September 25, 2009


The challenge of building a culture of life as Catholics

As Catholics, we are called to build a culture of life each day.

It is by no means an easy task.

We face a reality that many people in power, and those who have embraced a mentality where faith is of little or no value to them, seem to be uncomfortable whenever life issues come to the forefront. Their attitudes and actions only add to our challenge of converting hearts and minds.

The “a” word—abortion—has become a hot topic for many people of faith in the health care debate and, depending on where you get your news, you’ve read or heard umpteen stories about where this proposal or that proposal stands on protecting the unborn child. Our task as people of faith is to work to ensure that abortion becomes a tragic reality of the past, not part of our nation’s future health care reform.

But our efforts to protect the dignity of each human person don’t start and end with the unborn child. Our faith calls us to share our love with others and reach out to the individuals most in need, including the poor, vulnerable and despised of this world. Cardinal Justin F. Rigali of Philadelphia, chairman of the U.S. bishops’ Committee on Pro-Life Activities, makes that point in an essay, “Where do we go from here? The challenge of building a culture of life.”
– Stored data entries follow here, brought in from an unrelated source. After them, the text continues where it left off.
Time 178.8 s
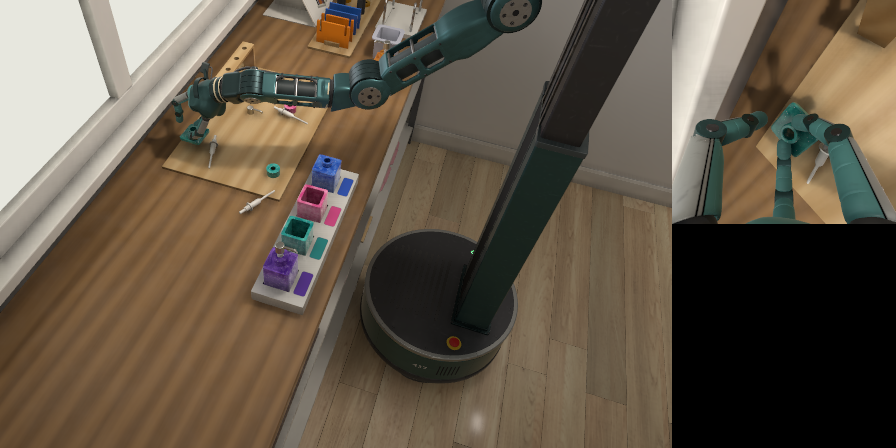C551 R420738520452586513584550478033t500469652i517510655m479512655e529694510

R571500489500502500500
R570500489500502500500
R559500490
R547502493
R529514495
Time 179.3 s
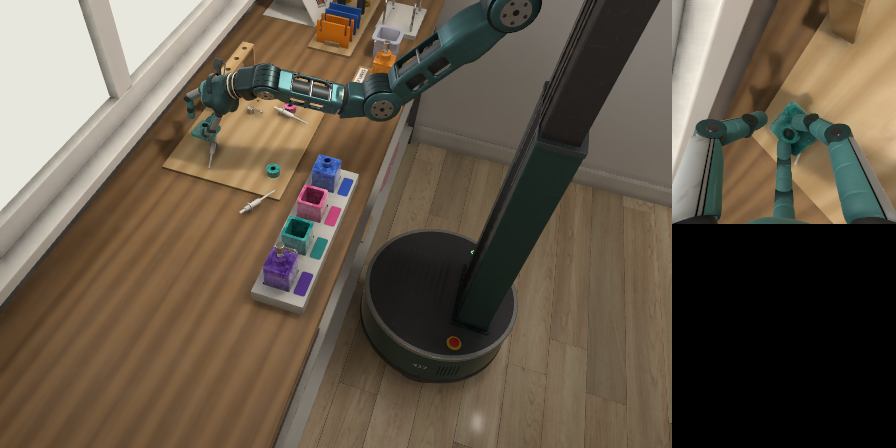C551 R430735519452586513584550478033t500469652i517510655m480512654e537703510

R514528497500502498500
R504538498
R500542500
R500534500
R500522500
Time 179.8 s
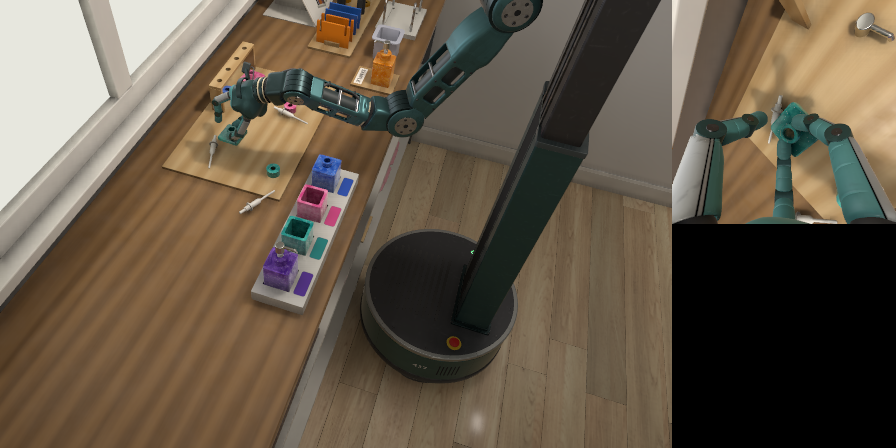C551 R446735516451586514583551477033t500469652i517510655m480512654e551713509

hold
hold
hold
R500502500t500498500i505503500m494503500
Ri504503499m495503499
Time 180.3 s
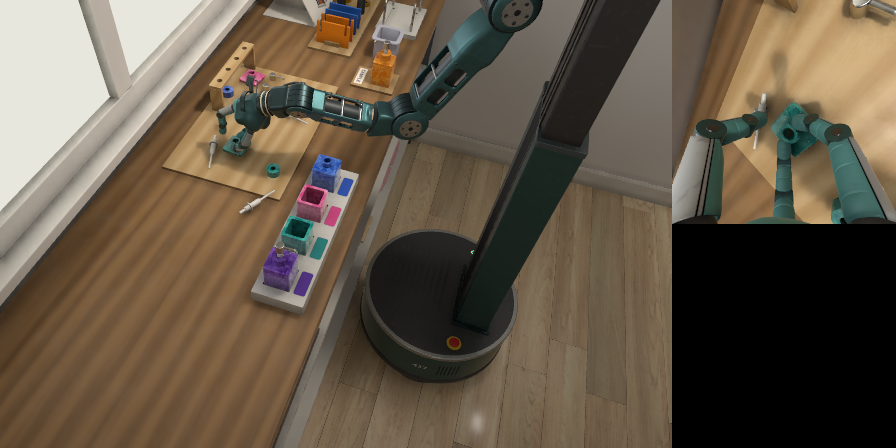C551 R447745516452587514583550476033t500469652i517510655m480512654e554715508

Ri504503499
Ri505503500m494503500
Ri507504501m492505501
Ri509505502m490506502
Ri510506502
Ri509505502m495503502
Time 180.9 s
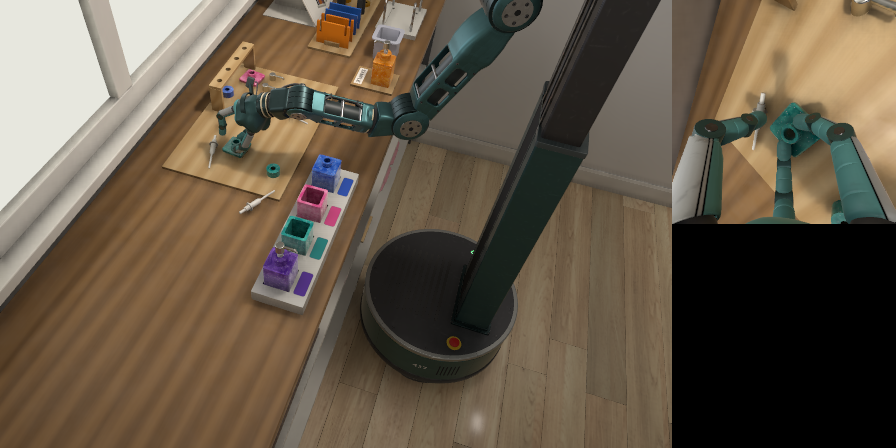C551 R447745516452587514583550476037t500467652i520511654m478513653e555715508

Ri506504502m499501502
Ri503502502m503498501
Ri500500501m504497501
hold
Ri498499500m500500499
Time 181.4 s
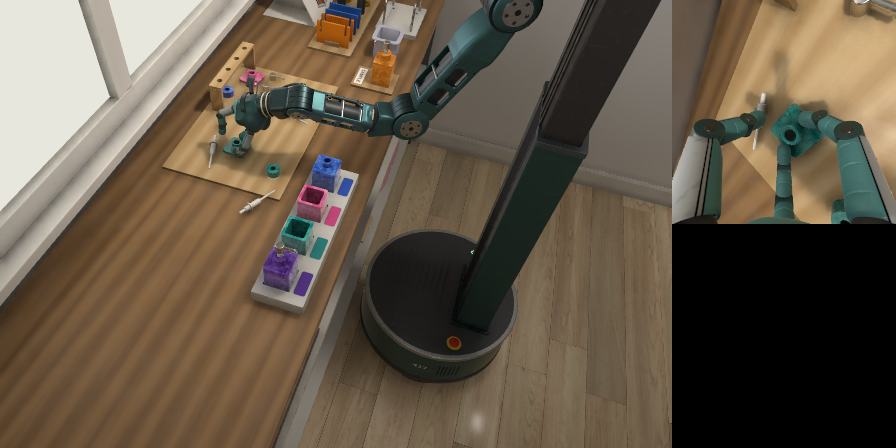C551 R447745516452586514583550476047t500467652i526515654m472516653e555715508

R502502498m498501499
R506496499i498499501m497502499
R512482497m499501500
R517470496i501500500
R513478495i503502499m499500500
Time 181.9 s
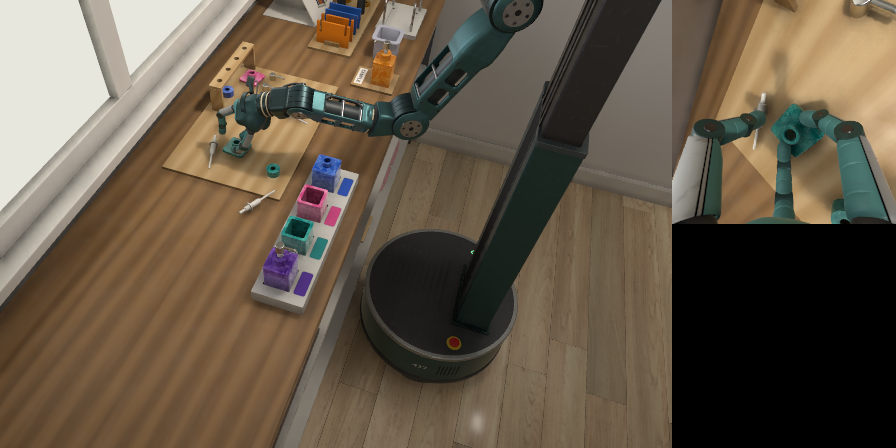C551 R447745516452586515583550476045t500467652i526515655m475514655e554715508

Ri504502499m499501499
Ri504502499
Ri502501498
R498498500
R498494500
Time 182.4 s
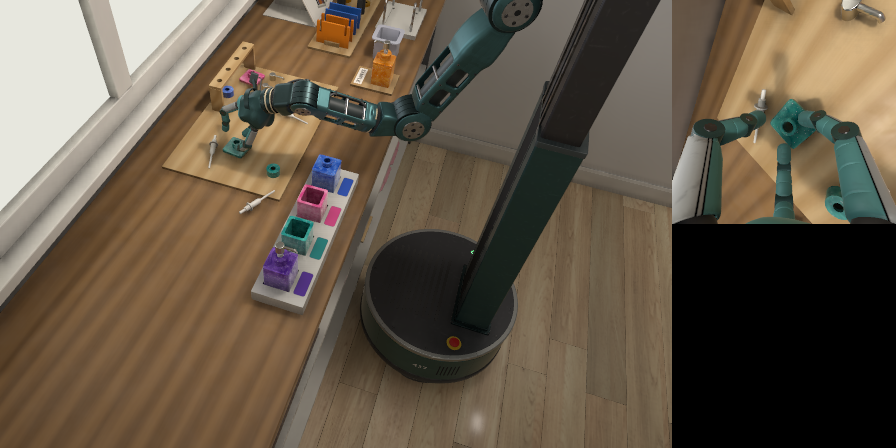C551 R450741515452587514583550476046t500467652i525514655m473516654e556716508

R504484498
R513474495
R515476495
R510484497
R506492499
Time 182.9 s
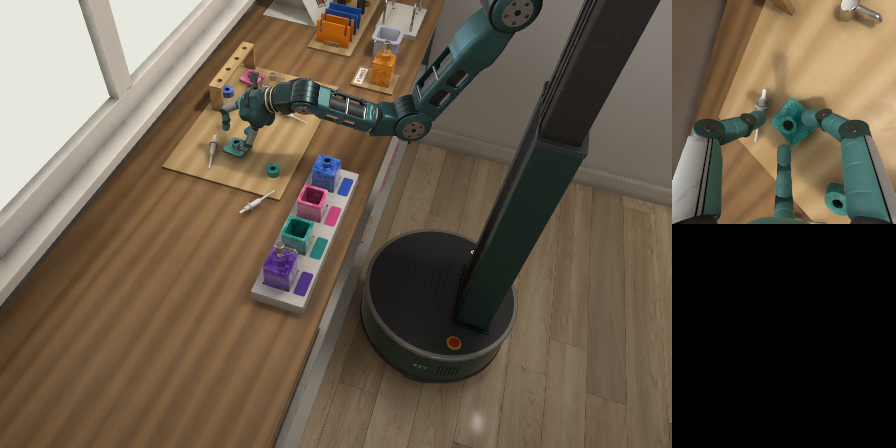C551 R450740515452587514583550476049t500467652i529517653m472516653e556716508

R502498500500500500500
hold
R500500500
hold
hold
His reflections shared here are part of a pamphlet that is included in the 2009-10 Respect Life Program material shared by the U.S. Conference of Catholic Bishops’ Secretariat of Pro-Life Activities.
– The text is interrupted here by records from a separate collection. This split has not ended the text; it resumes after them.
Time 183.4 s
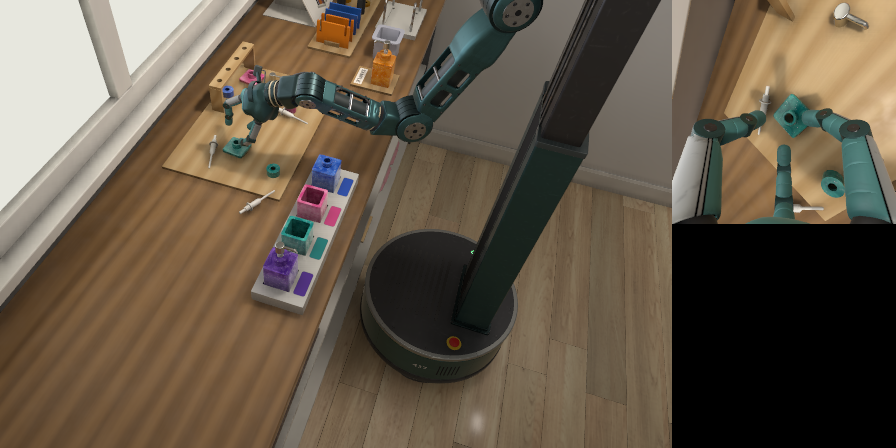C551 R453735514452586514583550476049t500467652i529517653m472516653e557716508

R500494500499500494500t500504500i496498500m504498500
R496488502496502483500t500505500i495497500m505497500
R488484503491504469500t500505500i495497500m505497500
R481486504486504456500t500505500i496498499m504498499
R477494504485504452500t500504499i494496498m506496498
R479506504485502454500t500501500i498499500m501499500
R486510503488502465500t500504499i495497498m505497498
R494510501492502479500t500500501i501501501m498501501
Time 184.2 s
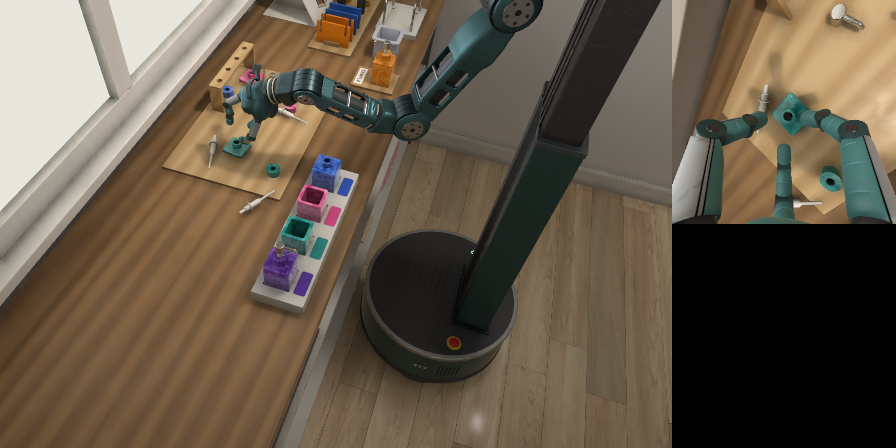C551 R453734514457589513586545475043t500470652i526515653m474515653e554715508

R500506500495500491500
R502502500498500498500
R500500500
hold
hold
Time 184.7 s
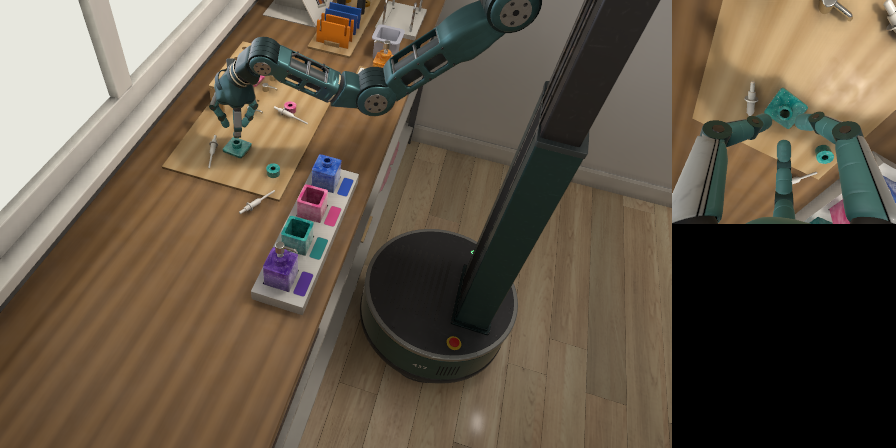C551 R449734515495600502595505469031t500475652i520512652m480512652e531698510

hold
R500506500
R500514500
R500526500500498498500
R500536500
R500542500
Cardinal Rigali says, “From the neighbor next door to the unknown person living thousands of miles away, each and every one of us has intrinsic and immeasurable worth. That is because God created each of us in his image by the outpouring of his infinite and unconditional love.”
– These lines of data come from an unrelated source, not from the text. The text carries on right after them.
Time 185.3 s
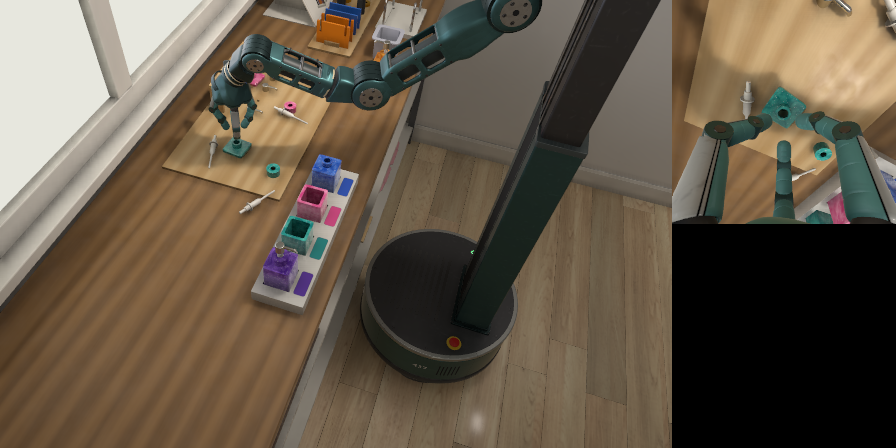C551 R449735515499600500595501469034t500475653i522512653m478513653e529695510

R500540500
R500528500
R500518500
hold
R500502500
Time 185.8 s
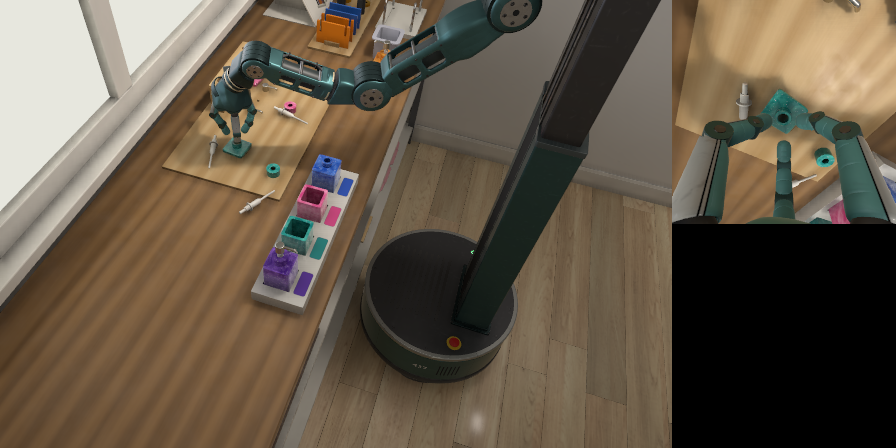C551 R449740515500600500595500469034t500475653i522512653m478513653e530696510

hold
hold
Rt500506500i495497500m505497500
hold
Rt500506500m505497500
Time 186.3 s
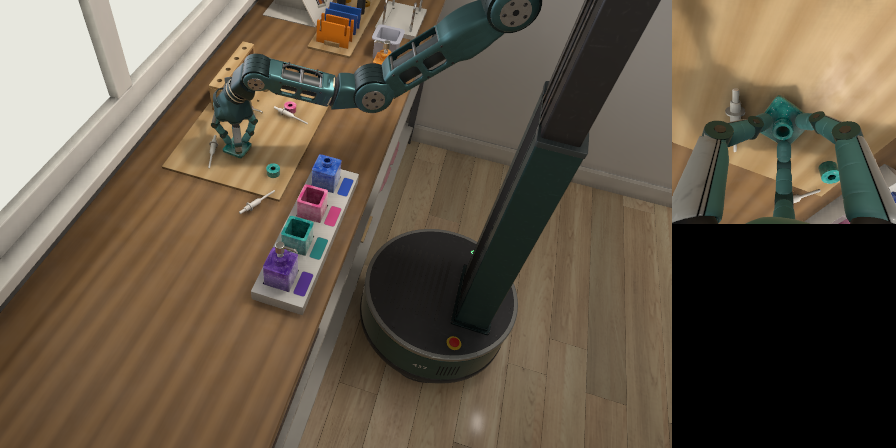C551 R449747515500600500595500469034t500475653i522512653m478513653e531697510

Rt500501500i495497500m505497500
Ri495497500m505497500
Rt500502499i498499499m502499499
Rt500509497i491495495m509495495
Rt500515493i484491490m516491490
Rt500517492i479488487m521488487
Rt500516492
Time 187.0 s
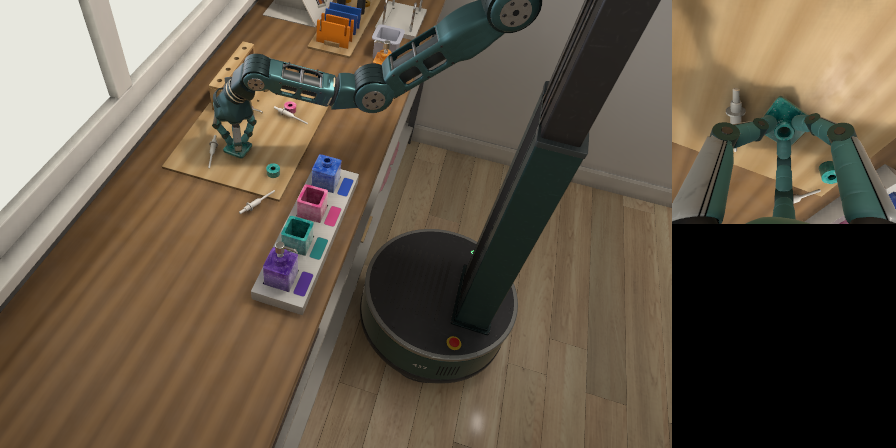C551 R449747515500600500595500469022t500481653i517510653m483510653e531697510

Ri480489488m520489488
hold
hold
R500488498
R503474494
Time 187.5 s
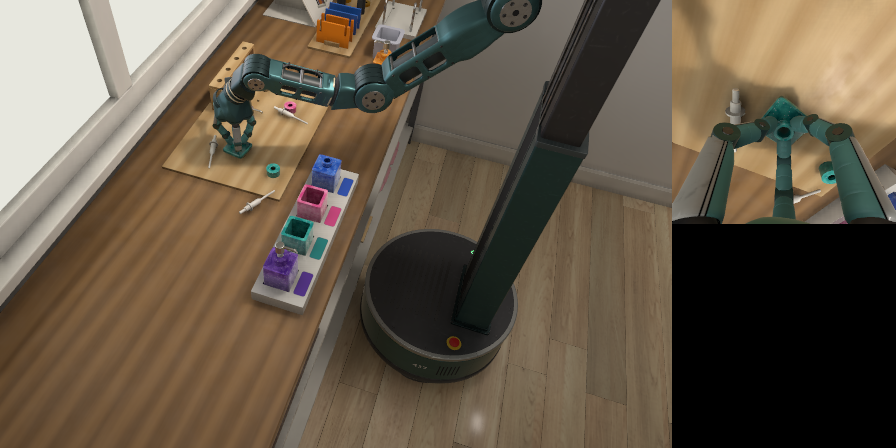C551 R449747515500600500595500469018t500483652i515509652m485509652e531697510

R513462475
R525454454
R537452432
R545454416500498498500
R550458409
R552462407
If people across the spectrum—Democrat and Republican, Catholic and Protestant, black and white, young and old, and individuals from all walks of life—would realize that simple truth then we could begin taking pronounced steps in the right direction where respect for all life is concerned.

October is Respect Life Month, and we are less than a week from beginning what should be 31 days of constant prayer in our ongoing mission to build a culture of life.

There are plenty of opportunities throughout the archdiocese during the next few weeks to do just that. The annual Respect Life Sunday Mass at 1 p.m. on Oct. 4 at SS. Peter and Paul Cathedral in Indianapolis, celebrated by Archbishop Daniel M. Buechlein, presents a wonderful opportunity to pray for life. The annual Life Chain, held at several locations throughout southern and central Indiana that same day (see related story, page 2), is another way to stand up for life.

The ecumenical “40 Days for Life: Praying for an End to Abortion,” which began on Sept. 20 and ends on Nov. 1, gives us and our brothers and sisters of various faith traditions another avenue to show how much we value all life. For more information about the “40 Days for Life” prayer campaigns in Indianapolis and Louisville, log on to or

As Cardinal Rigali says, when it comes to changing hearts and minds, there is nothing more powerful than prayer and sacrifice.

“The defense of human life at its most vulnerable stages is an essential duty of those inspired by the Gospel. Our prayers and efforts in this cause should open us up to defending the rights and meeting the needs of human beings all along life’s spectrum,” he says. “Having said ‘no’ to attacks on innocent human life, we need to affirm a great ‘yes’ to the full range of human living and flourishing.”

May we take the cardinal’s words to heart in October and beyond, and strive to live our vocations each day by building a culture of life.